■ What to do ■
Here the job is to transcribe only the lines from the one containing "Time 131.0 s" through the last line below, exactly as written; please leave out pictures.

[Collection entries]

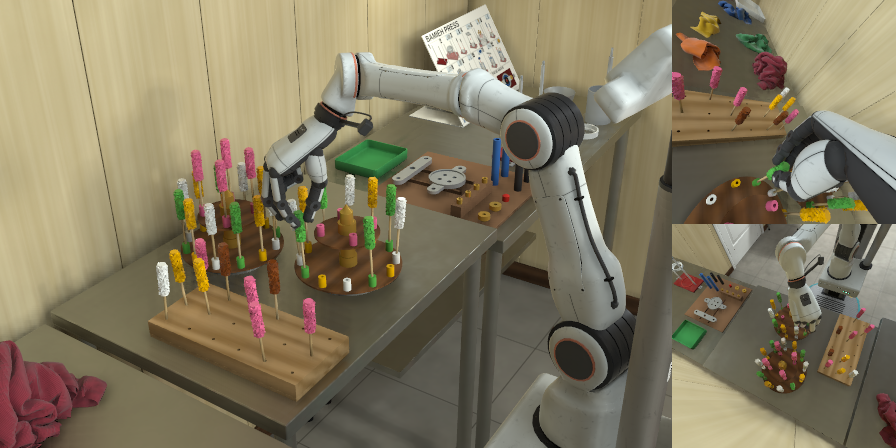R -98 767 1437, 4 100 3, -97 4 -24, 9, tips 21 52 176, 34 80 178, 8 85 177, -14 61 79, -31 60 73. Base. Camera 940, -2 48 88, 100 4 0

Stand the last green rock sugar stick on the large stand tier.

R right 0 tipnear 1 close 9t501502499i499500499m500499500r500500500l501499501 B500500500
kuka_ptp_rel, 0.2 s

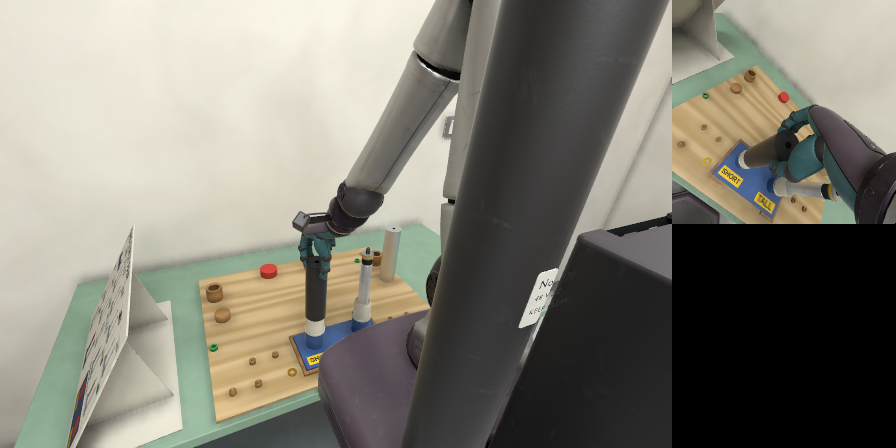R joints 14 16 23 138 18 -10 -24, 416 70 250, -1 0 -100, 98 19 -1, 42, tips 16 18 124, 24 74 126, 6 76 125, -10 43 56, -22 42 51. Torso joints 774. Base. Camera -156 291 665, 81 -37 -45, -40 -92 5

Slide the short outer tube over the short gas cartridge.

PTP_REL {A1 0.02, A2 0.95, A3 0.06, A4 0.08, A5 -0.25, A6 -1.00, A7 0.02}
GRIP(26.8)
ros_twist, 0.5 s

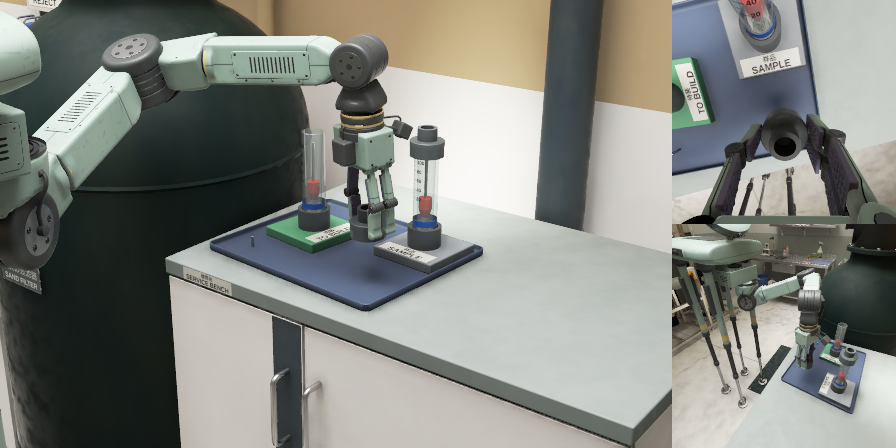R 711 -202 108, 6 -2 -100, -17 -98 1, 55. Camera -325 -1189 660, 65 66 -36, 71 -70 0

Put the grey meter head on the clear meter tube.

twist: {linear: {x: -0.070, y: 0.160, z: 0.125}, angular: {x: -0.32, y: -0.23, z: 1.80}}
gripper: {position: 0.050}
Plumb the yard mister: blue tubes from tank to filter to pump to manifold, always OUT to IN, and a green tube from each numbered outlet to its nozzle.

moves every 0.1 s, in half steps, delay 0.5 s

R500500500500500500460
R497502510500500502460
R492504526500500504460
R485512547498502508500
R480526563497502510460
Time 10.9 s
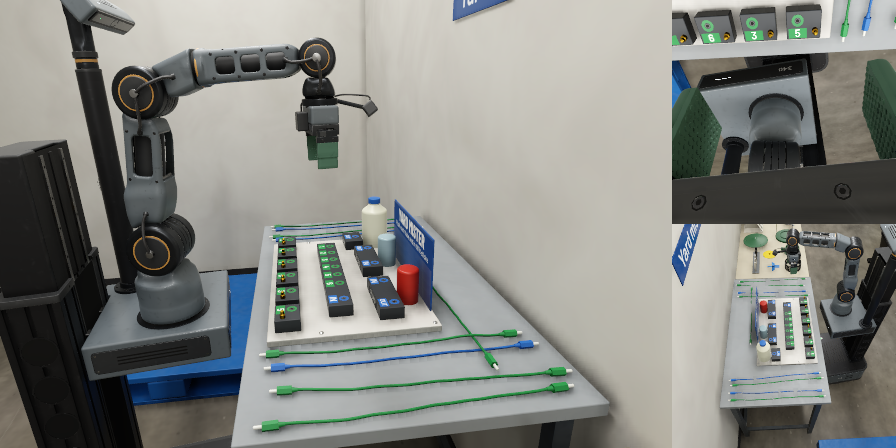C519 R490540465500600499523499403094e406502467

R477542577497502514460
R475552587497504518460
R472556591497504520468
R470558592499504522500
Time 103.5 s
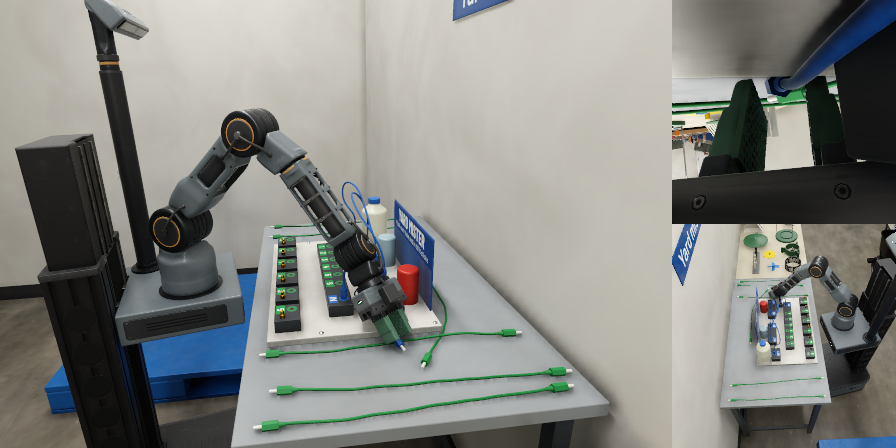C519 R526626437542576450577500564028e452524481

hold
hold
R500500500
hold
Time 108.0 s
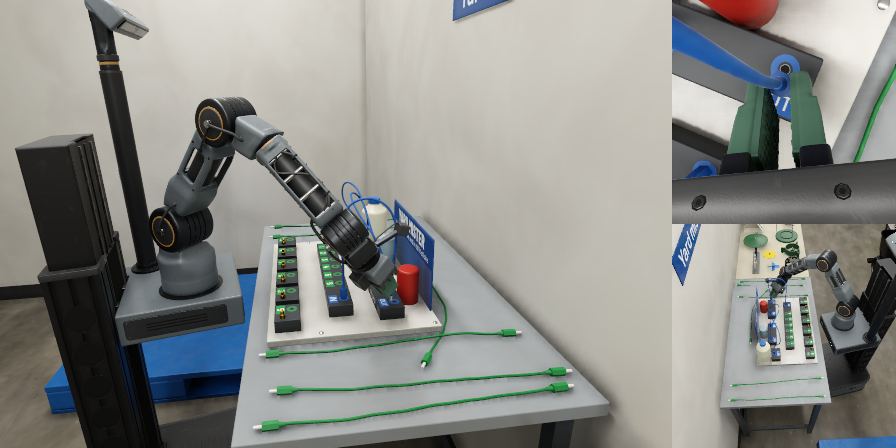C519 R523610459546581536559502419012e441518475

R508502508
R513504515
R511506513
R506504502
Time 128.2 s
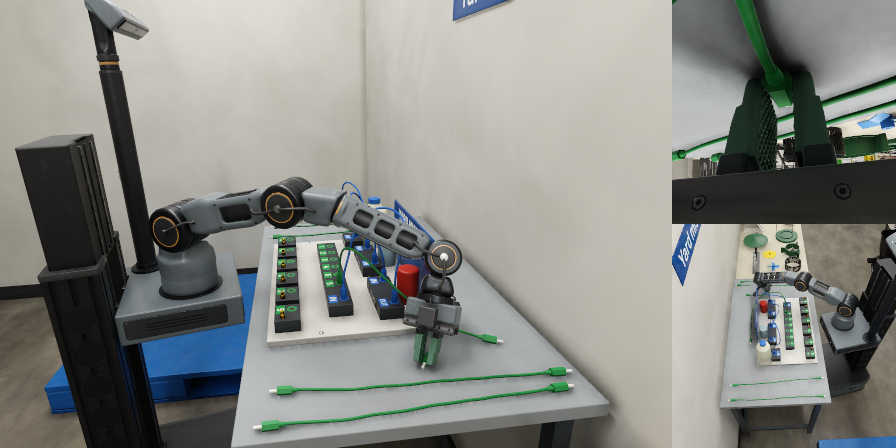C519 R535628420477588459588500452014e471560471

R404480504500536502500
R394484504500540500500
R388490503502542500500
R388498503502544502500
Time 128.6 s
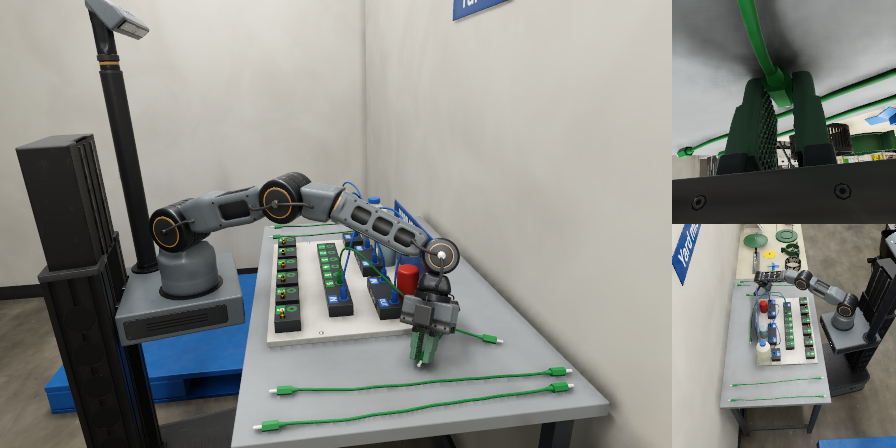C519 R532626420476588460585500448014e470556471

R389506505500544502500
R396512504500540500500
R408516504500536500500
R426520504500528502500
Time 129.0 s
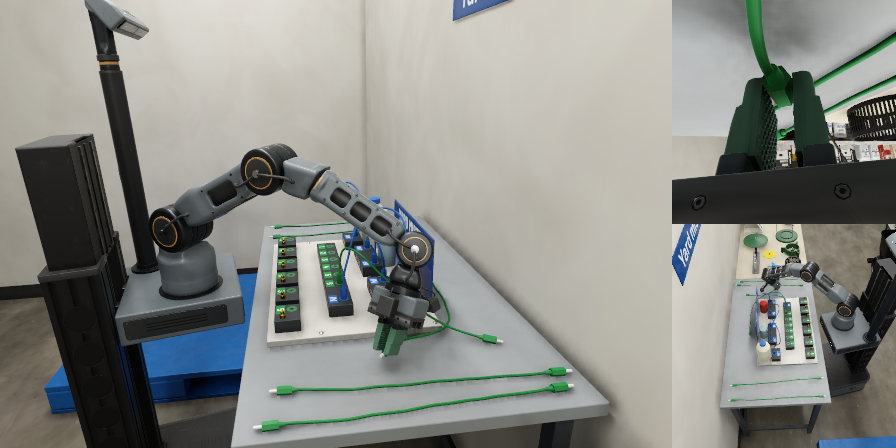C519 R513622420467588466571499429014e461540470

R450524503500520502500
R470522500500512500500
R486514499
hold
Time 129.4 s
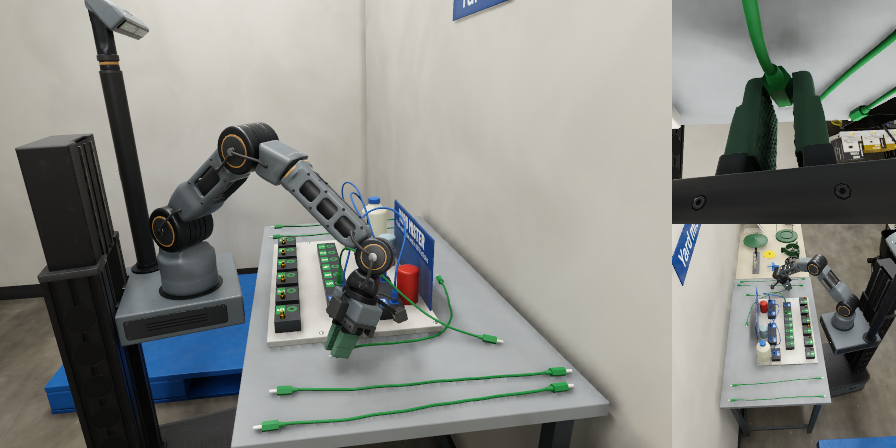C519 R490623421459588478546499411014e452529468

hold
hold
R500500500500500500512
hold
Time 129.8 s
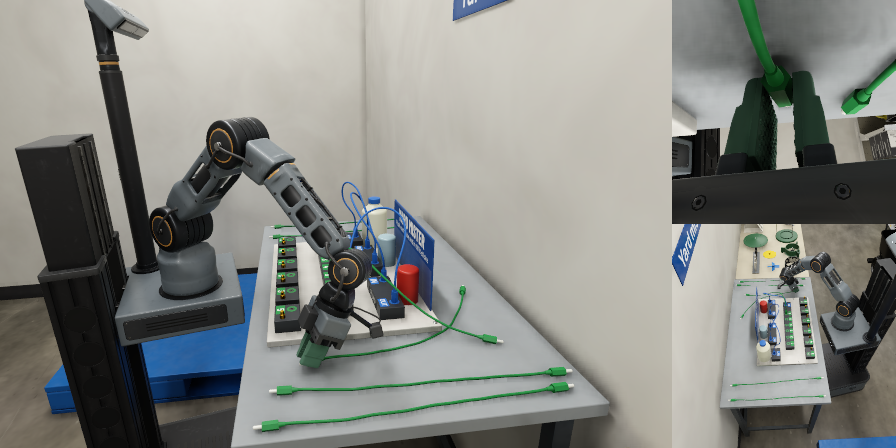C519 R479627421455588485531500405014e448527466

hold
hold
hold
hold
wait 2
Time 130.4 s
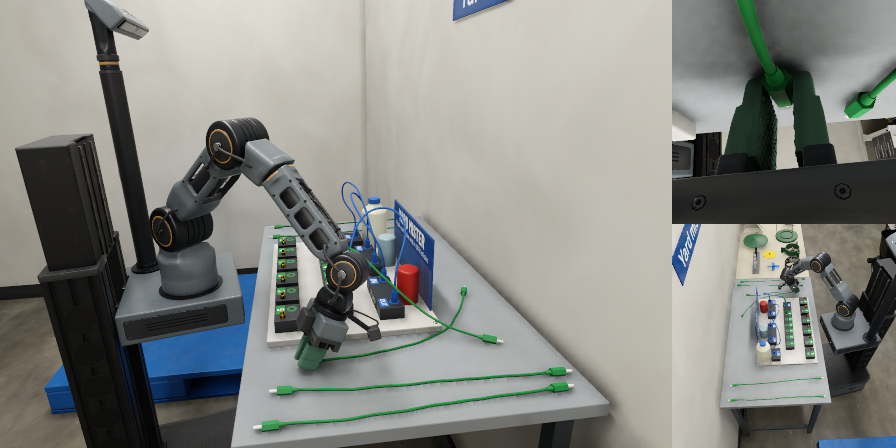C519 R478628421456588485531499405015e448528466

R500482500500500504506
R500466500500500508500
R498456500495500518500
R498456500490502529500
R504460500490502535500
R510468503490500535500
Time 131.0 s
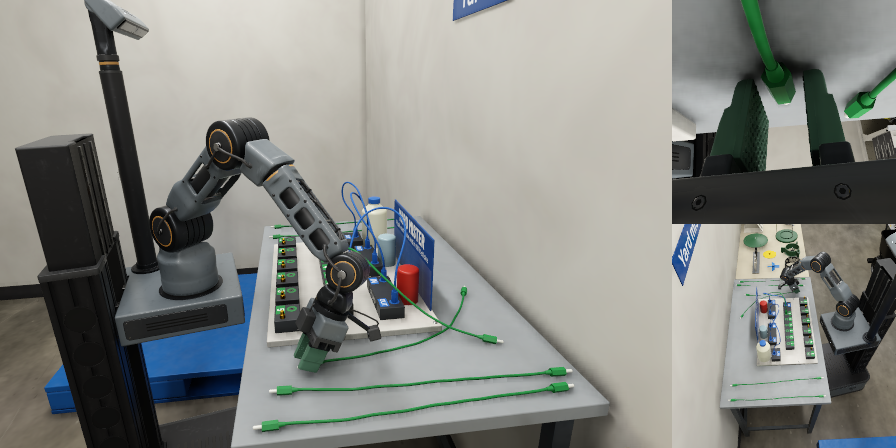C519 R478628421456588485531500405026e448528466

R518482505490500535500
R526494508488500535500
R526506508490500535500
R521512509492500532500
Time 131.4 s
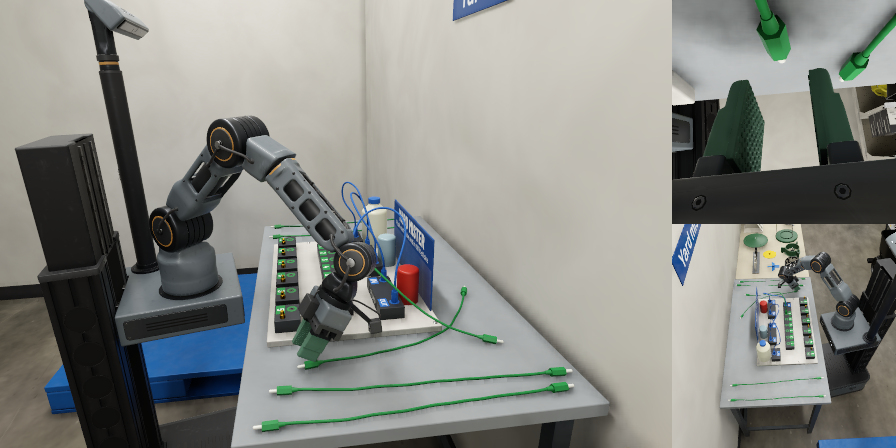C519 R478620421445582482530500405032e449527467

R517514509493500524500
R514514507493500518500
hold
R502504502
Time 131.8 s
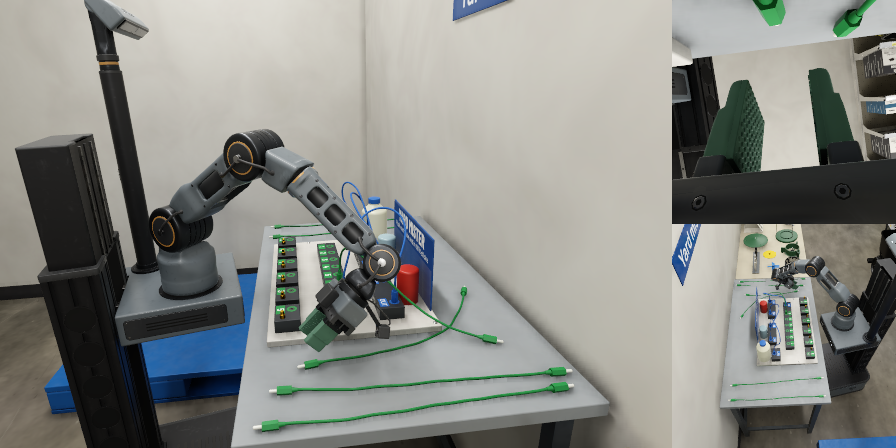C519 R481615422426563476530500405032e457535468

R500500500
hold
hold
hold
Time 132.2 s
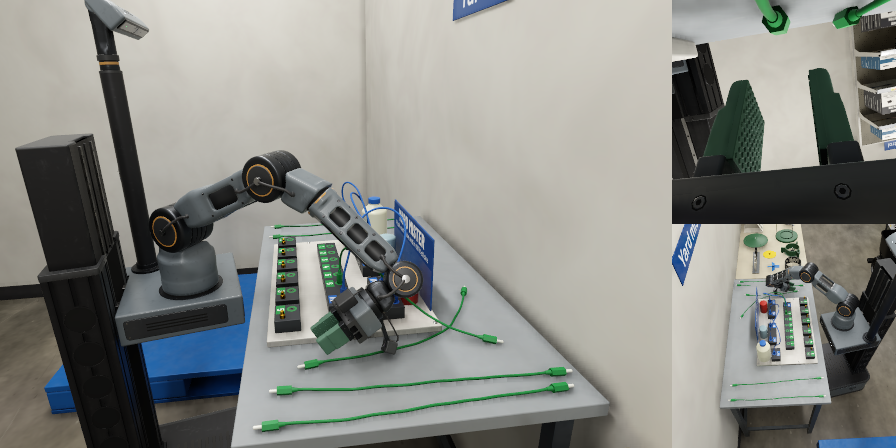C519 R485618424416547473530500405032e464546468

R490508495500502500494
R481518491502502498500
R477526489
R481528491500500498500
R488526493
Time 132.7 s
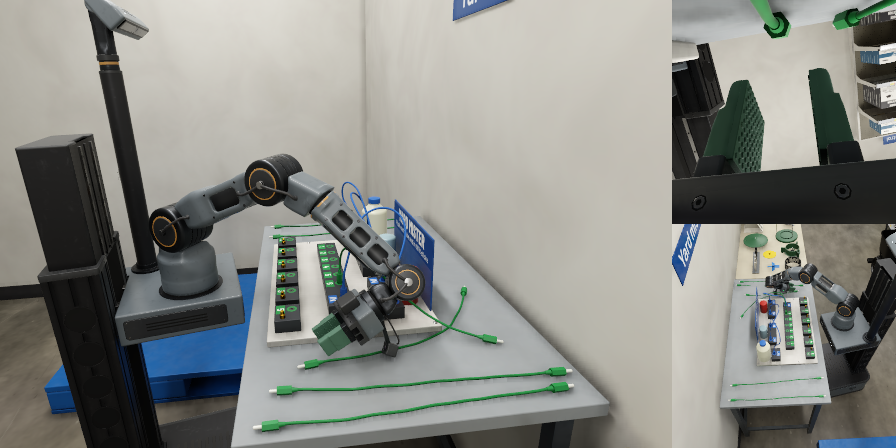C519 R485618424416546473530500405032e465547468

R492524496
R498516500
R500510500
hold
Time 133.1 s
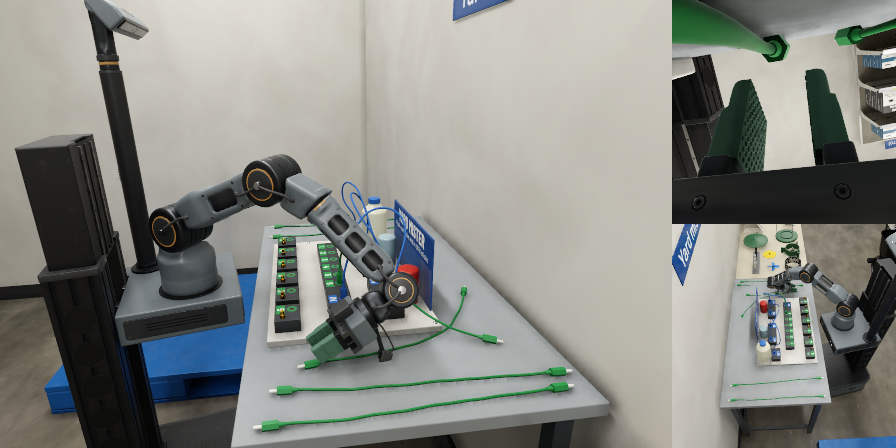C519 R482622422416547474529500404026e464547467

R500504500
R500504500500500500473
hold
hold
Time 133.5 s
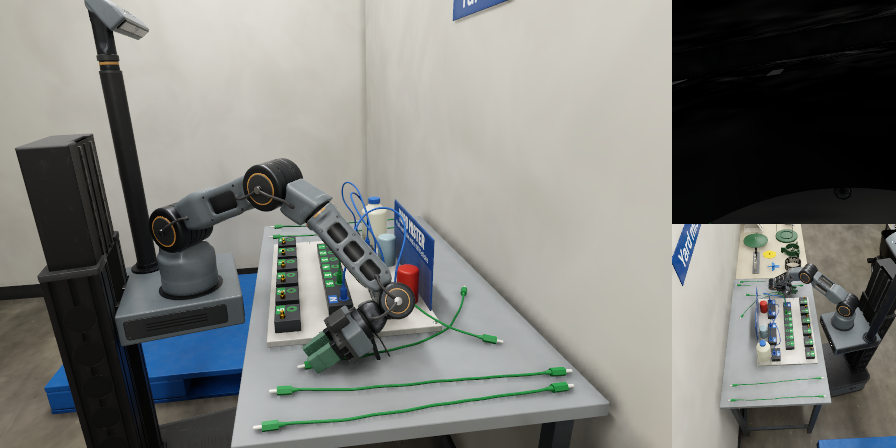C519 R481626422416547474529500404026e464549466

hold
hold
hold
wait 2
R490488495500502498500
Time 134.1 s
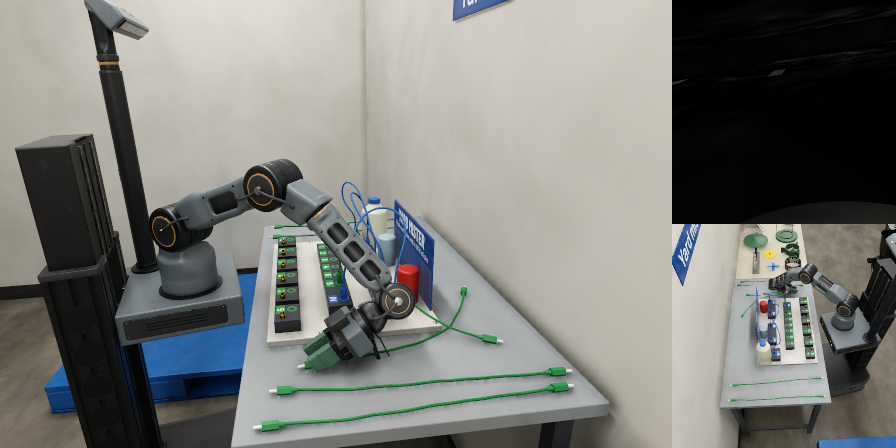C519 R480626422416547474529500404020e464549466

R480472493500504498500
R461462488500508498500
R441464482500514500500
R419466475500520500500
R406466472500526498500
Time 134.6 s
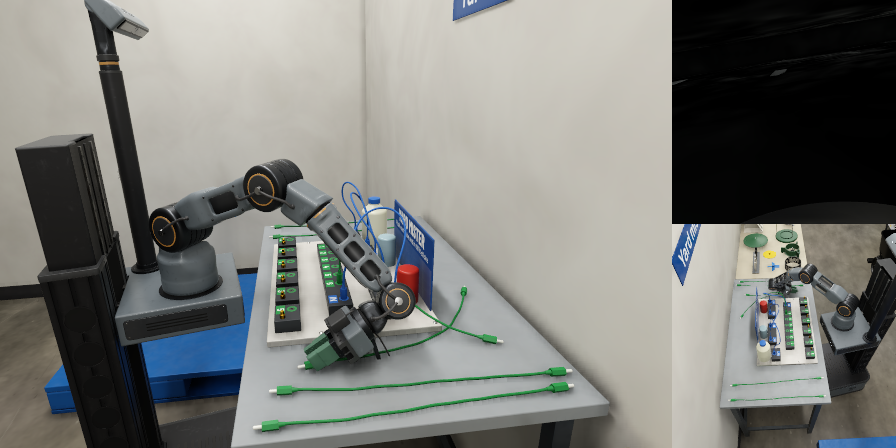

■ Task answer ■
Time 131.0 s
C519 R478628421456588485531500405026e448528466

R518482505490500535500
R526494508488500535500
R526506508490500535500
R521512509492500532500
Time 131.4 s
C519 R478620421445582482530500405032e449527467

R517514509493500524500
R514514507493500518500
hold
R502504502
Time 131.8 s
C519 R481615422426563476530500405032e457535468

R500500500
hold
hold
hold
Time 132.2 s
C519 R485618424416547473530500405032e464546468

R490508495500502500494
R481518491502502498500
R477526489
R481528491500500498500
R488526493
Time 132.7 s
C519 R485618424416546473530500405032e465547468

R492524496
R498516500
R500510500
hold
Time 133.1 s
C519 R482622422416547474529500404026e464547467

R500504500
R500504500500500500473
hold
hold
Time 133.5 s
C519 R481626422416547474529500404026e464549466

hold
hold
hold
wait 2
R490488495500502498500
Time 134.1 s
C519 R480626422416547474529500404020e464549466

R480472493500504498500
R461462488500508498500
R441464482500514500500
R419466475500520500500
R406466472500526498500
Time 134.6 s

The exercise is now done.